Labor and delivery complications are the difficulty or abnormality that occurs during the process of labor or delivery. They include complications such as postpartum hemorrhage (PPH), preeclampsia/eclampsia, perinatal asphyxia, fetal distress, placenta previa, placenta abruption, cephalopelvic disproportion, uterine rupture, failure to progress, rapid labor, and preterm labor. These complications could cause severe health problems or death to the mother or to the baby(1).
According to a World Health Organization (WHO) report, worldwide maternal mortality is very high, especially in developing countries. Globally, in 2015 alone approximately 303,000 women died due to pregnancy complications, 99% (302,000) of whom were in developing regions and sub-Saharan Africa alone accounting for approximately 66% (201,000) (2). Hemorrhage, hypertensive disorders, sepsis, abortion, and embolism are the highly-ranked causes of maternal death (5).
In Ethiopia, the main direct causes of maternal death are obstetric complications such as hemorrhage, obstructed labor/ruptured uterus, pregnancy-induced hypertension, puerperal sepsis, and unsafe abortion. Hemorrhage has been the leading cause of maternal death followed by HDP and sepsis while obstructed labor and abortion are reduced. The most indirect causes were anemia and malaria (3) (4).

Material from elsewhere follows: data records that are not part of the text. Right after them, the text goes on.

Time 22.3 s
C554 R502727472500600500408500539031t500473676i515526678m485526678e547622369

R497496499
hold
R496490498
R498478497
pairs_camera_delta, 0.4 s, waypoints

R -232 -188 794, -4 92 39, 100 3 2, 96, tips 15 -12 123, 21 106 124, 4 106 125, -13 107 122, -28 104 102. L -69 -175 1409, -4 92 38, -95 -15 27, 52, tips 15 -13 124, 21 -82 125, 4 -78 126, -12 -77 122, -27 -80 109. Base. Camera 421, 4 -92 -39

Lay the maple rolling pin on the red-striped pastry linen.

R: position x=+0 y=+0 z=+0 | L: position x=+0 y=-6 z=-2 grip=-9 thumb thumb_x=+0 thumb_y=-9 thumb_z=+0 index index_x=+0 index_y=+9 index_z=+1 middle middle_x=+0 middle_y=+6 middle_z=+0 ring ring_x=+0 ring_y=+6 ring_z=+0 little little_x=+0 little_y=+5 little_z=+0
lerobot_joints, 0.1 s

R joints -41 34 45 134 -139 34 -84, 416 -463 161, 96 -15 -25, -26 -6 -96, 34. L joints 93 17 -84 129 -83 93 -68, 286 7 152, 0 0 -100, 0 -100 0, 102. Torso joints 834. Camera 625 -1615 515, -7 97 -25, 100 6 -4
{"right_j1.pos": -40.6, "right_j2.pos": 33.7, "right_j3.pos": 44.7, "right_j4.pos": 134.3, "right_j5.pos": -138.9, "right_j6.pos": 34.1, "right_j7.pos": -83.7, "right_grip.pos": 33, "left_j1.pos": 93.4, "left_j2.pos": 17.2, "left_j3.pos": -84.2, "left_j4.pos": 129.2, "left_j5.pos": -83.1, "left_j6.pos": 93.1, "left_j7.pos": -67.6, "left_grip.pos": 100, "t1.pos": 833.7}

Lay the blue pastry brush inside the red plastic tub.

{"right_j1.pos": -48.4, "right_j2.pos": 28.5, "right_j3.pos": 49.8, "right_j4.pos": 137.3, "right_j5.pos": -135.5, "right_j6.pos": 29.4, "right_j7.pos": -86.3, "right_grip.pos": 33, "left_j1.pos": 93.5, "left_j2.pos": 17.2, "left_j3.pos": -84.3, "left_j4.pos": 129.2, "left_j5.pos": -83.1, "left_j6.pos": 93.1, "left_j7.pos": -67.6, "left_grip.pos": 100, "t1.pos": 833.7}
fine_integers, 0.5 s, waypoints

Maternal complications have psychological, social, and economic consequences. The psychological consequences (depression, suicidal), social consequences (low self-care, inability to resume housework, afraid sexual and social relations), and economic consequences (catastrophic expenditure, family’s job affected due to delivery) are common for mothers with complicated deliveries compared to mothers with uncomplicated deliveries . Women with severe maternal complications experienced an increased risk of mortality and morbidity, a higher risk of depression, physical symptoms such as difficulty in competing daily household work, and financial problems (5) (7 PH). Furthermore, obstetric interventions and complications such as emergency cesarean section, postpartum hemorrhage, labor induction, instrumental vaginal delivery, and obstetric anal sphincter injury affect childbirth satisfaction (6). Different studies on predictive analysis were conducted using machine learning to predict maternal health issues. Predictive analysis involves the use of data, statistical algorithms, and machine learning techniques to forecast the likelihood of future outcomes based on historical data (7).
Multu et al. (8) used machine learning algorithms particularly KNN, decision tree, light gradient boosting Machine (Light GBM), CatBoost, random forest, KNN to determine maternal health risk on a dataset collected from IoT-based risk monitoring systems. Age, systolic blood pressure, diastolic blood pressure, breathing speed, and heart rate features were considered for model development. Performance metrics such as accuracy, specificity, sensitivity, false positive rate, false discovery rate, false negative rate, and F1 score test were used to measure the model performance. An accuracy of 89.16% was achieved with a model developed using the DT classifier.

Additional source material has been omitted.